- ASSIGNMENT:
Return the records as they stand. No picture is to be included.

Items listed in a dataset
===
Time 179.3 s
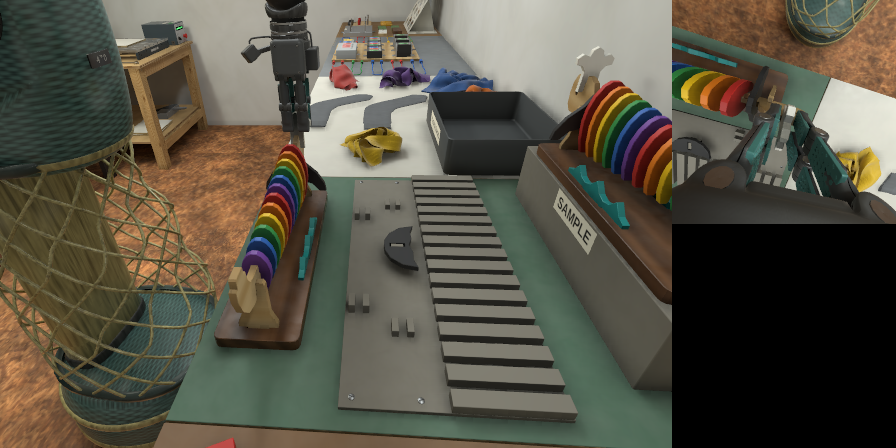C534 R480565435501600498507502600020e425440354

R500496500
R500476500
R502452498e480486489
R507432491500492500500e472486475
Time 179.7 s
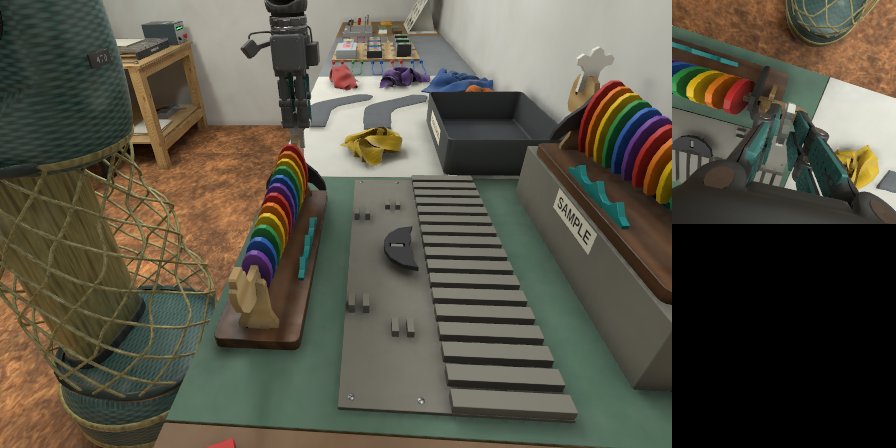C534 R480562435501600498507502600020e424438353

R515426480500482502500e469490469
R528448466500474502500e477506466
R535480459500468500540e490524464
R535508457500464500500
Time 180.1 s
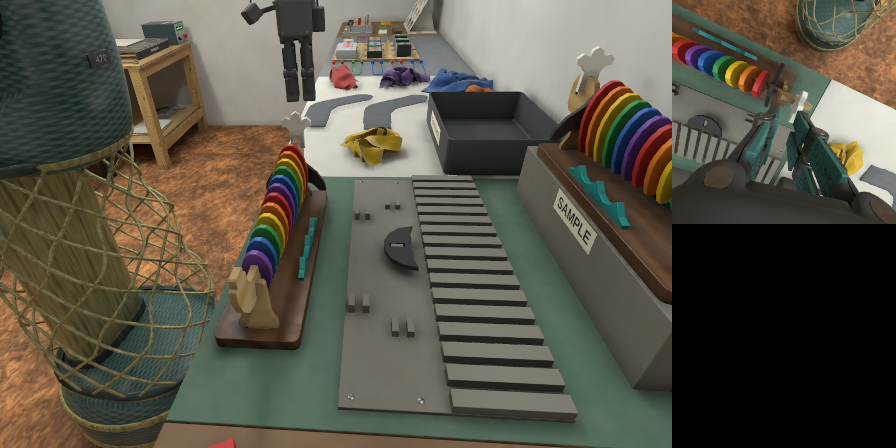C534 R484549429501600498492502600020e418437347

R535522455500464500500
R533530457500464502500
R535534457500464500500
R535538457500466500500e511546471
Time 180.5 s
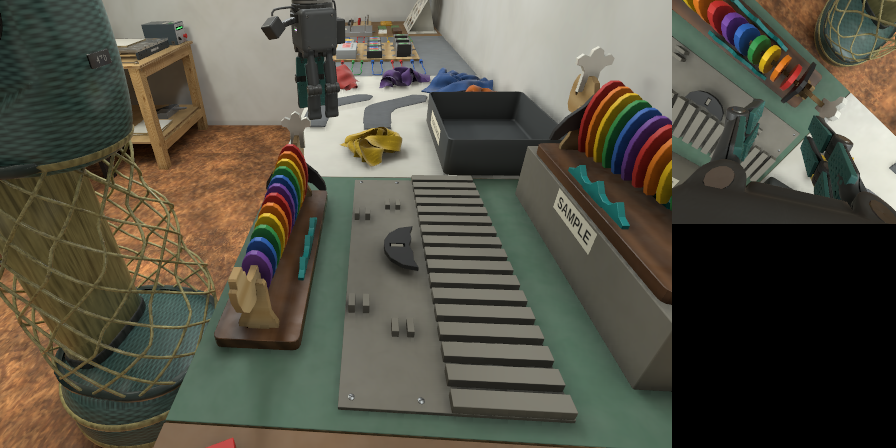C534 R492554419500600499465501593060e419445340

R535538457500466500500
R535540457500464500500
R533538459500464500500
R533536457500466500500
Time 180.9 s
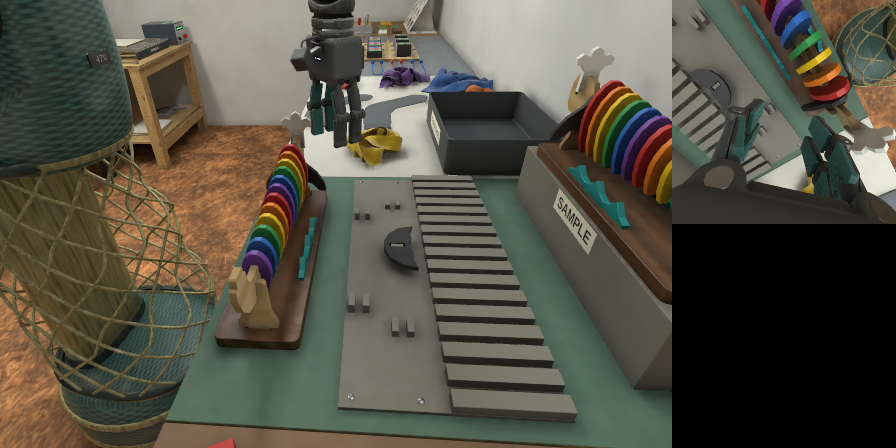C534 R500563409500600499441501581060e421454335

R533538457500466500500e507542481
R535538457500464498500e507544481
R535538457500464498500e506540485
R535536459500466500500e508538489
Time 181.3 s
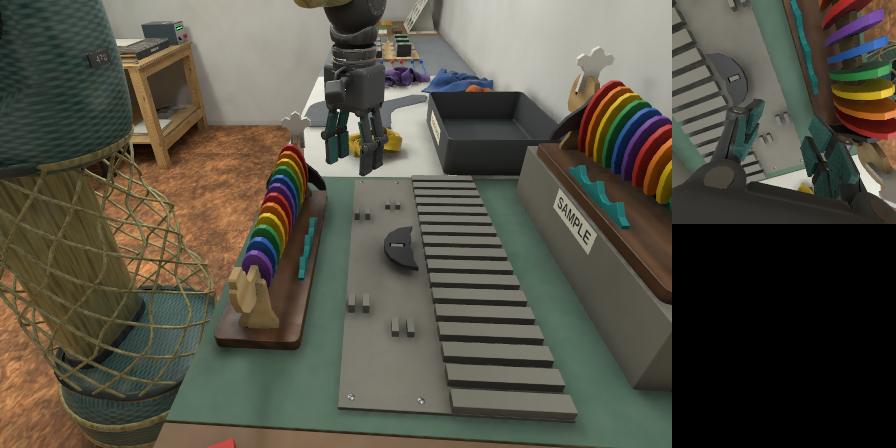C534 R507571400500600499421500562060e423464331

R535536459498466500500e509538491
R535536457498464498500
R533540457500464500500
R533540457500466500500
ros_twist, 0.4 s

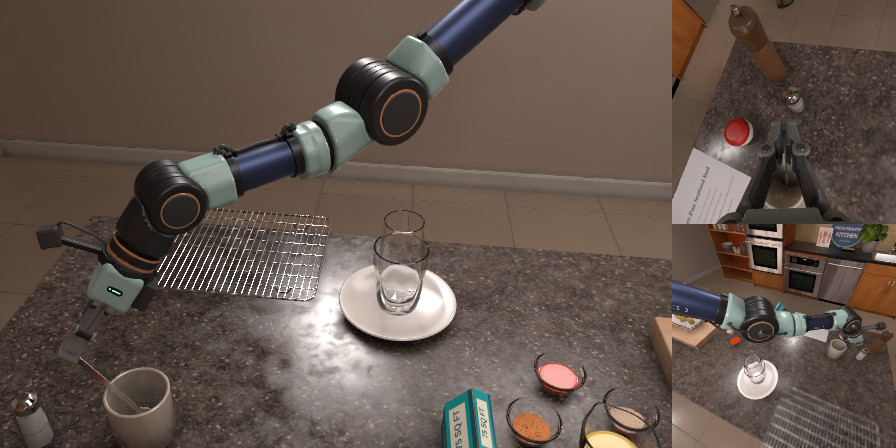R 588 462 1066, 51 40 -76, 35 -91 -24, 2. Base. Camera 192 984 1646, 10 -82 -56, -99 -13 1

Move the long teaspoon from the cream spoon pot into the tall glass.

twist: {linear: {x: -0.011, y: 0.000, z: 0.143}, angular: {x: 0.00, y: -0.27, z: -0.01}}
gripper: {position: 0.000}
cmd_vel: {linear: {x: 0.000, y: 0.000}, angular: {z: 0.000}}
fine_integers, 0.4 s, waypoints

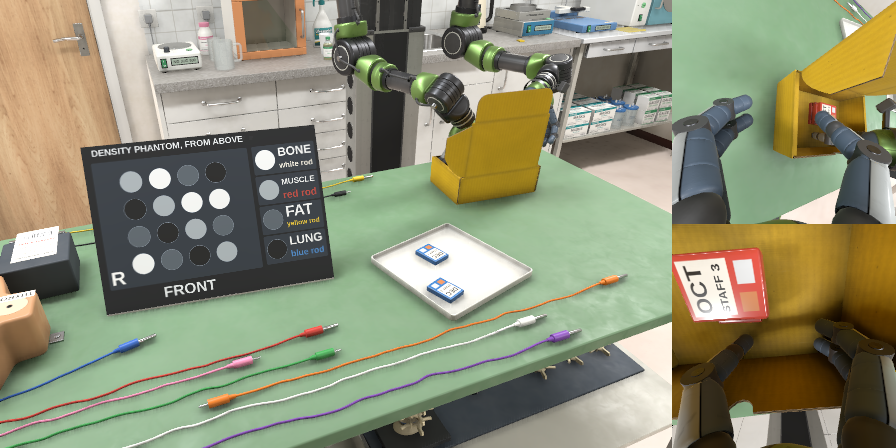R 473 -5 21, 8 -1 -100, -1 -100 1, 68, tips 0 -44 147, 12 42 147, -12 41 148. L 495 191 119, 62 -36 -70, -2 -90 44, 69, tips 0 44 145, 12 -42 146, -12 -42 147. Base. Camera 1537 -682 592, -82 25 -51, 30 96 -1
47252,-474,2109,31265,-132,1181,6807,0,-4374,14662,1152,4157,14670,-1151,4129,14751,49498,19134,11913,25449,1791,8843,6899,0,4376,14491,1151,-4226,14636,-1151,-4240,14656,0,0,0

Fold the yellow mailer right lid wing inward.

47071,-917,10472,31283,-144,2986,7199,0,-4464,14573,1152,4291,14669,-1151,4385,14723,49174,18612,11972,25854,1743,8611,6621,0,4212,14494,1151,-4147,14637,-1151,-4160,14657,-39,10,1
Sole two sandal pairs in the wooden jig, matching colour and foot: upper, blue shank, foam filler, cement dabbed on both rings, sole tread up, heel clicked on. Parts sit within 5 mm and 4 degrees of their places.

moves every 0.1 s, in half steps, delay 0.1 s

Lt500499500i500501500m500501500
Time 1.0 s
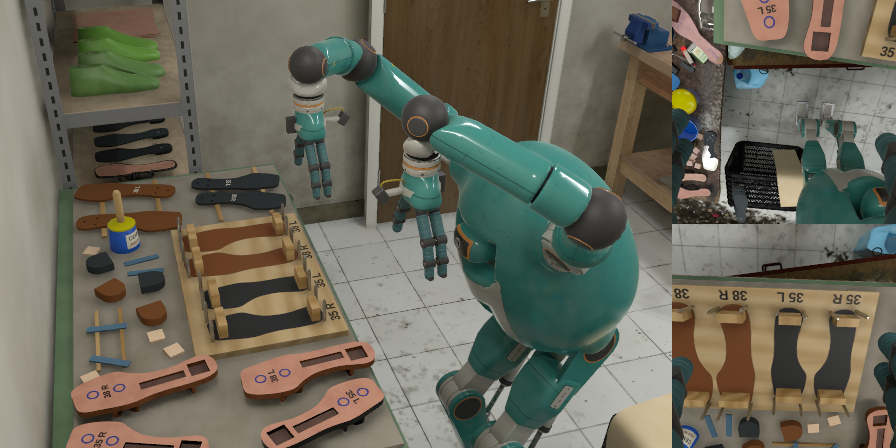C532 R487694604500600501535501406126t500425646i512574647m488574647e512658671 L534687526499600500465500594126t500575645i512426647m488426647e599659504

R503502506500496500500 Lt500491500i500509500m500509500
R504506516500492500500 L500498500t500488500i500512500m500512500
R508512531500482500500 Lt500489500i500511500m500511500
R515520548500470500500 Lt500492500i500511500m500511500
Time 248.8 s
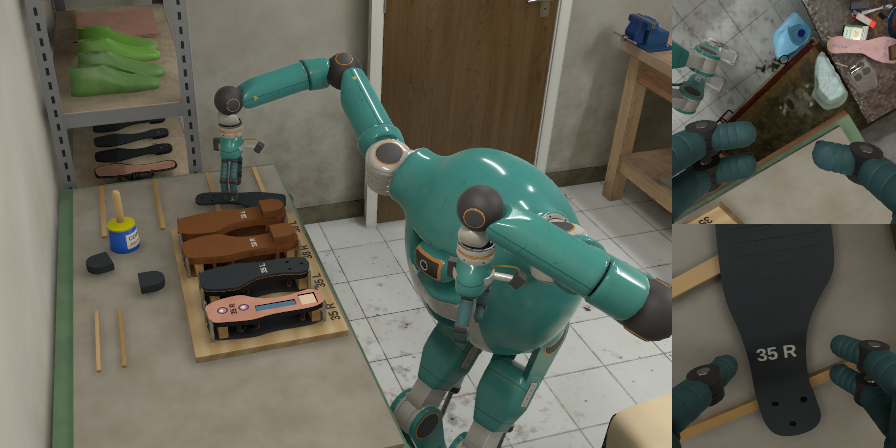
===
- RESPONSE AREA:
Time 179.3 s
C534 R480565435501600498507502600020e425440354

R500496500
R500476500
R502452498e480486489
R507432491500492500500e472486475
Time 179.7 s
C534 R480562435501600498507502600020e424438353

R515426480500482502500e469490469
R528448466500474502500e477506466
R535480459500468500540e490524464
R535508457500464500500
Time 180.1 s
C534 R484549429501600498492502600020e418437347

R535522455500464500500
R533530457500464502500
R535534457500464500500
R535538457500466500500e511546471
Time 180.5 s
C534 R492554419500600499465501593060e419445340

R535538457500466500500
R535540457500464500500
R533538459500464500500
R533536457500466500500
Time 180.9 s
C534 R500563409500600499441501581060e421454335

R533538457500466500500e507542481
R535538457500464498500e507544481
R535538457500464498500e506540485
R535536459500466500500e508538489
Time 181.3 s
C534 R507571400500600499421500562060e423464331

R535536459498466500500e509538491
R535536457498464498500
R533540457500464500500
R533540457500466500500
ros_twist, 0.4 s

R 588 462 1066, 51 40 -76, 35 -91 -24, 2. Base. Camera 192 984 1646, 10 -82 -56, -99 -13 1

Move the long teaspoon from the cream spoon pot into the tall glass.

twist: {linear: {x: -0.011, y: 0.000, z: 0.143}, angular: {x: 0.00, y: -0.27, z: -0.01}}
gripper: {position: 0.000}
cmd_vel: {linear: {x: 0.000, y: 0.000}, angular: {z: 0.000}}
fine_integers, 0.4 s, waypoints

R 473 -5 21, 8 -1 -100, -1 -100 1, 68, tips 0 -44 147, 12 42 147, -12 41 148. L 495 191 119, 62 -36 -70, -2 -90 44, 69, tips 0 44 145, 12 -42 146, -12 -42 147. Base. Camera 1537 -682 592, -82 25 -51, 30 96 -1
47252,-474,2109,31265,-132,1181,6807,0,-4374,14662,1152,4157,14670,-1151,4129,14751,49498,19134,11913,25449,1791,8843,6899,0,4376,14491,1151,-4226,14636,-1151,-4240,14656,0,0,0

Fold the yellow mailer right lid wing inward.

47071,-917,10472,31283,-144,2986,7199,0,-4464,14573,1152,4291,14669,-1151,4385,14723,49174,18612,11972,25854,1743,8611,6621,0,4212,14494,1151,-4147,14637,-1151,-4160,14657,-39,10,1
Sole two sandal pairs in the wooden jig, matching colour and foot: upper, blue shank, foam filler, cement dabbed on both rings, sole tread up, heel clicked on. Parts sit within 5 mm and 4 degrees of their places.

moves every 0.1 s, in half steps, delay 0.1 s

Lt500499500i500501500m500501500
Time 1.0 s
C532 R487694604500600501535501406126t500425646i512574647m488574647e512658671 L534687526499600500465500594126t500575645i512426647m488426647e599659504

R503502506500496500500 Lt500491500i500509500m500509500
R504506516500492500500 L500498500t500488500i500512500m500512500
R508512531500482500500 Lt500489500i500511500m500511500
R515520548500470500500 Lt500492500i500511500m500511500
Time 248.8 s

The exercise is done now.